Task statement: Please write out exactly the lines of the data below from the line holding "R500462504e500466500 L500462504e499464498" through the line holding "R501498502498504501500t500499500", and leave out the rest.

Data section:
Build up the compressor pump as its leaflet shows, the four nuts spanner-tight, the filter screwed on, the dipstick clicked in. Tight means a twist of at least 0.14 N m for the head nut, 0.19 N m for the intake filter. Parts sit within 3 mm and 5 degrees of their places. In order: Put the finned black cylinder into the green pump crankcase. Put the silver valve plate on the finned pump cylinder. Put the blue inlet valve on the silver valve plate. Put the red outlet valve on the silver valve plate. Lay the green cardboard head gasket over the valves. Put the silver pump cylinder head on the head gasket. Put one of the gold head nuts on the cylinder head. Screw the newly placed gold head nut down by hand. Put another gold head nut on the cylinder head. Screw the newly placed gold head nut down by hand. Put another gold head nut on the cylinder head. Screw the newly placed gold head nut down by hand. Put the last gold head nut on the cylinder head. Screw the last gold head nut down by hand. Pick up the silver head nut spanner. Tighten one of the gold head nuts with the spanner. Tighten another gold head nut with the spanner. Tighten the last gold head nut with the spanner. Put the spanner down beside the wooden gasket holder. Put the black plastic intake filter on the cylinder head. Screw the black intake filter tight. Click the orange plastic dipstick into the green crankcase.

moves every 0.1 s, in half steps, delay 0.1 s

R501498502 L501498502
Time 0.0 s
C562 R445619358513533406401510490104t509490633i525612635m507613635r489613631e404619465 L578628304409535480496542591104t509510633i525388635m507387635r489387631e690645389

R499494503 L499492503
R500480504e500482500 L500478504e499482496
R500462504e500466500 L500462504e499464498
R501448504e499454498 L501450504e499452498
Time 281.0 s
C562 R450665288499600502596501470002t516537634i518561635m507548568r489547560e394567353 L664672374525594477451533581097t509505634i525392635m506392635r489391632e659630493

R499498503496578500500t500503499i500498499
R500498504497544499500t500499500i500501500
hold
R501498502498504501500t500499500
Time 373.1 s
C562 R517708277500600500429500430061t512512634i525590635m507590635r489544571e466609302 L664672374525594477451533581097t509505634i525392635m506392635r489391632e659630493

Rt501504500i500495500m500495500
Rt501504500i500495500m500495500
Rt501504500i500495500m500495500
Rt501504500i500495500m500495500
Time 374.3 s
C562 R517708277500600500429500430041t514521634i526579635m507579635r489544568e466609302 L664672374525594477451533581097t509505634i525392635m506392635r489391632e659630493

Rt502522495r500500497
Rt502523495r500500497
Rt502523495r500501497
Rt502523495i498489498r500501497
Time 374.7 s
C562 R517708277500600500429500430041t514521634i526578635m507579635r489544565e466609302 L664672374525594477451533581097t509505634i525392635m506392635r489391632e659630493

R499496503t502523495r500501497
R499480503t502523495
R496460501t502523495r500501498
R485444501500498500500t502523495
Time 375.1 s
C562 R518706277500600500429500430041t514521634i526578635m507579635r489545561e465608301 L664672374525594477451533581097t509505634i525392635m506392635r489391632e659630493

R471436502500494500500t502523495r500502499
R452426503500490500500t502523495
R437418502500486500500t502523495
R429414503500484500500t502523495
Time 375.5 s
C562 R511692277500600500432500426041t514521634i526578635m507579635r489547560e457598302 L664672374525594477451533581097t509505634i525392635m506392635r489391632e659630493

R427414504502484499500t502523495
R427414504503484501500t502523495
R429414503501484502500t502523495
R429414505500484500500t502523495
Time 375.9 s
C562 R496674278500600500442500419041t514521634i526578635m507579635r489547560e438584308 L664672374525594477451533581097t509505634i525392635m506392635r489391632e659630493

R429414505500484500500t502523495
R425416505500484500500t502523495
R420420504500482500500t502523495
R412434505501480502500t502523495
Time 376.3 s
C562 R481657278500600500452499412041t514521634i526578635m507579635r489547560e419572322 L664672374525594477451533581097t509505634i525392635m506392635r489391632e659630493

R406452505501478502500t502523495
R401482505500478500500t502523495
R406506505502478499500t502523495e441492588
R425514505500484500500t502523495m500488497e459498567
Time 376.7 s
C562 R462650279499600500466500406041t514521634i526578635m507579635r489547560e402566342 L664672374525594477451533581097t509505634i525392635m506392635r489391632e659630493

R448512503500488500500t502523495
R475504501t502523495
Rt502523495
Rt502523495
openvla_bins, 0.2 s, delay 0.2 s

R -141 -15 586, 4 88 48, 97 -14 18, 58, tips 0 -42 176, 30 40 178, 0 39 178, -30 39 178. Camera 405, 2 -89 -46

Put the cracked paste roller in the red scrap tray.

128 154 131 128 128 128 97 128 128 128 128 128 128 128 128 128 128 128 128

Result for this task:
R500462504e500466500 L500462504e499464498
R501448504e499454498 L501450504e499452498
Time 281.0 s
C562 R450665288499600502596501470002t516537634i518561635m507548568r489547560e394567353 L664672374525594477451533581097t509505634i525392635m506392635r489391632e659630493

R499498503496578500500t500503499i500498499
R500498504497544499500t500499500i500501500
hold
R501498502498504501500t500499500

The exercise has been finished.